Before I could write about the actual aesthetic issues raise by olfactory arts, however I had to refute two negative traditions regarding the human sense of smell, one in philosophy, the other in the biological and social sciences.. Philosophers from Kant and Hegel to Roger Scruton and Dennis Dutton in this century have denied that odors can be used to make genuine works of art or that the sense of smell can participate in genuinely aesthetic experiences and judgments because they believe that smell lacks sufficient cognitive powers to rise above merely subjective responses. Biologists and psychologists such as Darwin and Freud dismissed the sense of smell as of little importance, treating it as a kind of vestige from a pre-human ancestor, and many natural and social scientists since them have either ignored smell or taken a dim view of smell’s cognitive capacities. Against the negative philosophical tradition, I developed some arguments based on purely conceptual-intuitive reasoning (drawing in part on Frank Sibley); but I also tried to show that those arguments are consistent with or even supported by empirical evidence. The latter task necessitated a biocultural approach to writing the book, leading me into the study of the biology, neuroscience and psychology of smell as well as into anthropology, history, linguistics, and literature both Western and non-Western dealing with olfaction.  Although it was a demanding task, the book was a pleasure to write since working in so many different fields meant constant discovery, and, because I wanted my synthesis to be accessible to a broad audience, I used a more personal and informal style of writing.
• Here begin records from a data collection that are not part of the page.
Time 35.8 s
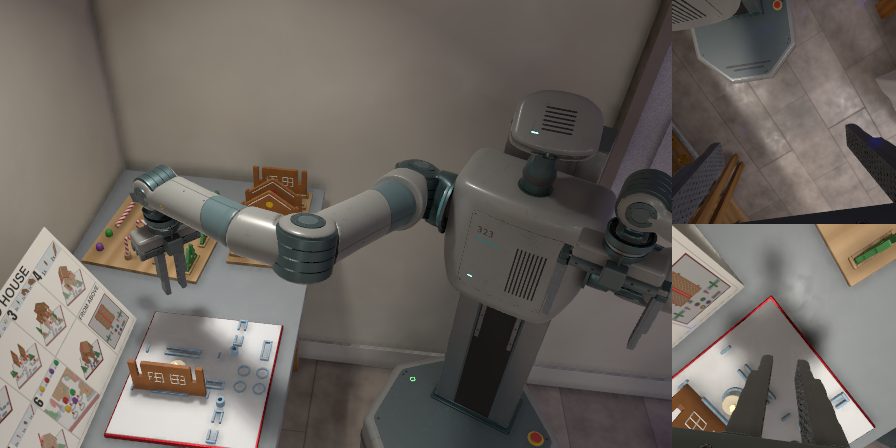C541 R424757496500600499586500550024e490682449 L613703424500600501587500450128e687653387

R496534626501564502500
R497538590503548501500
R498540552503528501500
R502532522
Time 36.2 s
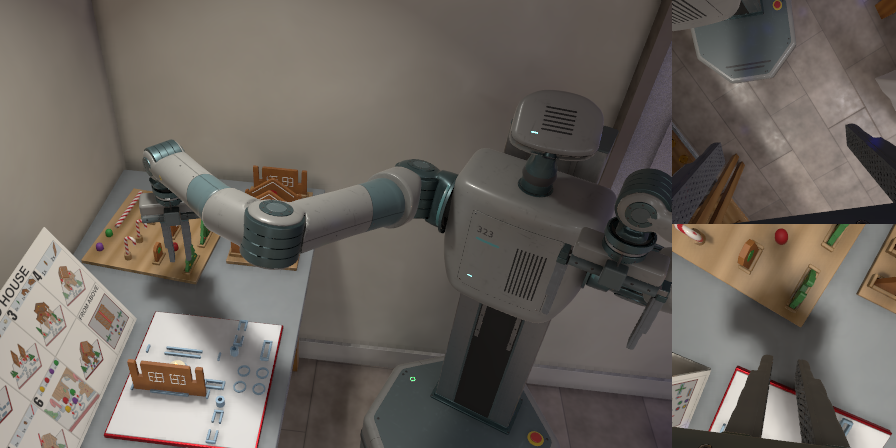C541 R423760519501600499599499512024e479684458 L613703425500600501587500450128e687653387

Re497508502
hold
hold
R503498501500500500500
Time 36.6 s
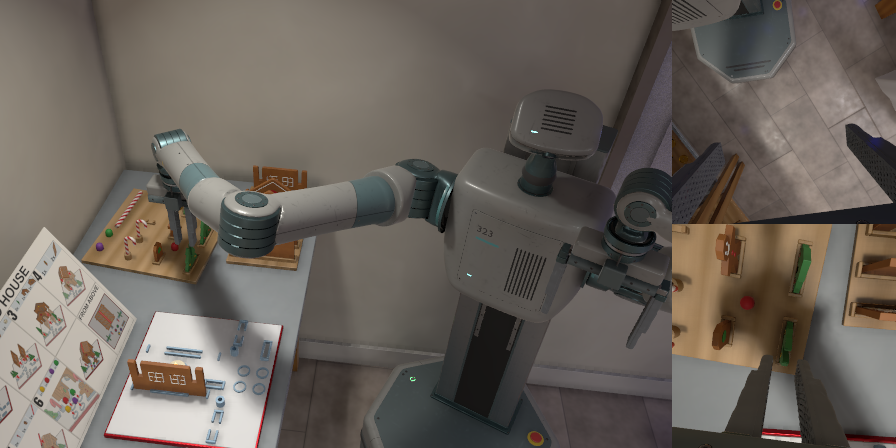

Of course, such an approach meant I could not go into great depth on any one facet of the issues surrounding smell and the olfactory arts, but I believe Art Scents: Exploring the Aesthetic of Smell and the Olfactory Arts (2020) offers a cogent and convincing survey of the possibilities and problems of an olfactory aesthetics.
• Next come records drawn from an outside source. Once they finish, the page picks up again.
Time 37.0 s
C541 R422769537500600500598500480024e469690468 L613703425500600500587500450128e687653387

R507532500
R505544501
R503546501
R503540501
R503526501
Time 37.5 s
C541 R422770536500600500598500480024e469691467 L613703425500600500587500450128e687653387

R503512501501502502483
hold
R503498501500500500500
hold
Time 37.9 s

In terms of the development of philosophical method, the process of researching and writing Art Scents has confirmed my commitment to interdisciplinary work. I agree with Dominic Lopes (Aesthetics on the Edge, 2018), whose recent writings on the concept of art and aesthetics strongly influenced my thinking in Art Scents, that henceforth more and more problems in philosophy will require philosophers to enter into dialogue with the relevant empirical disciplines. Another thing that writing this little account of my shifting topical interests and changing intellectual influences on my work has made me aware of is what a slow worker I am. It seems to take anywhere from ten to twenty years to produce a book.